Ahora bien, las historias que desarrolla Kitano tienen una sensibilidad particular que hace que la luz brille en un mundo tan oscuro. Las relaciones que se dan entre las parejas protagonistas siempre son cándidas, infantiles, donde media la necesidad de cuidar el otro sin pedir nada a cambio en vez de un cambio mercantilista siempre pensando en el beneficio, como aprovecharse del prójimo. Los niños no.
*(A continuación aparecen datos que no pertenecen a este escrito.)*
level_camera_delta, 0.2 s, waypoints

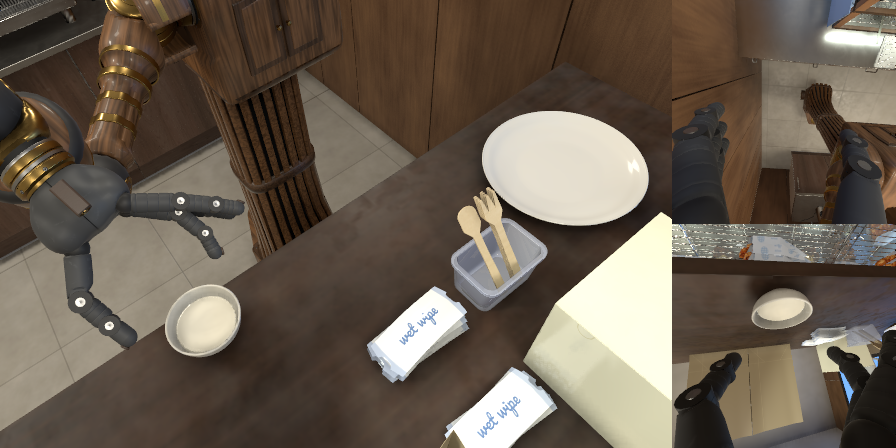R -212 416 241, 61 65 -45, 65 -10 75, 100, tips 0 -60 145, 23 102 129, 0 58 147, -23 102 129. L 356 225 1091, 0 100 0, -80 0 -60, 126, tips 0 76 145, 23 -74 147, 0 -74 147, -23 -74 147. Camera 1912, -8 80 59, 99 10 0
Aquí hay niños que luchan por sus pasiones: que obvian la ridiculez hipotética de sus pretensiones que no les llevarán jamás a ser un ente productivo (económicamente) de la sociedad y que exploran los límites de un amor tan infinito que se encuentra en las iglesias budistas, en la lejanía de las brillantes estrellas o en los cálidos labios de una semejante; ninguno de los relatos trata sobre la oscuridad que se cierne en el mundo adulto, porque está demasiado ocupado presentando las vicisitudes luminosas del mundo de la infancia.
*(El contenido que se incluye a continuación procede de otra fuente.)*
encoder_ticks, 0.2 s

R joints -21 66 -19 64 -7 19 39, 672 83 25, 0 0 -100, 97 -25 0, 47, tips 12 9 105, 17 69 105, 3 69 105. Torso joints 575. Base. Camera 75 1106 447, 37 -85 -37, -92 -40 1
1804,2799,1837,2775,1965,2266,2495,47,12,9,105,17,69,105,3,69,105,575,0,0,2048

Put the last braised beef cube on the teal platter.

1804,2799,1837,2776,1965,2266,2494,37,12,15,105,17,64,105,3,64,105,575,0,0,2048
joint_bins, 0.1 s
¿Por qué deberíamos hacer caso al pensamiento infantil, errático y basado en las grandes pasiones, y no al adulto, pragmático y basado en la obtención de los mayores beneficios posibles del mundo? Porque sólo el pensamiento infantil nos lleva hacia la auténtica maravilla del mundo. No conocemos el mundo, no hay realidades objetivas en él ni nada es, ni debe ser, inamovible; todo fluye, todo cambia y nunca sabremos cuando algo colapsará quedando en nada o cuando nacerá una nueva forma de pensar que cambiará todo cuanto conocemos, el mundo, y en particular el mundo humano, es una pura contingencia en ebullición ‑como de hecho nos demuestra en el primer relato, The Champion in a Padded Kimono con la inesperada interveción de Shinichi-. Es por eso que el pensamiento adulto, pragmático e inflexible, obliga a la infancia a olvidar los juegos, a estudiar sin cesar y a ser entidades económicamente rentables como único objetivo vital, ¿la felicidad? Deberá llegar por el hecho de ser adulto en sí mismo, y eso nunca ocurre. La fascinación del niño, siempre abierta a nuevas pretensiones, especulativa y no limitada por una concepción necesariamente mercantil de la realidad ‑que, en tanto ajena al carácter humano, es dudoso que adopte creaciones de éste- es precisamente la ventana a la que debemos asomarnos para así poder traer un mundo en perpetua evolución, en perpetua especulación, para todos. No queremos ser adultos porque sólo así es como podrán existir Takeshi’s; sólo así conoceremos a los hombres obcecados en hacernos soñar porque nunca dejaron de ser niños, y quizás lleguemos a ser como ellos.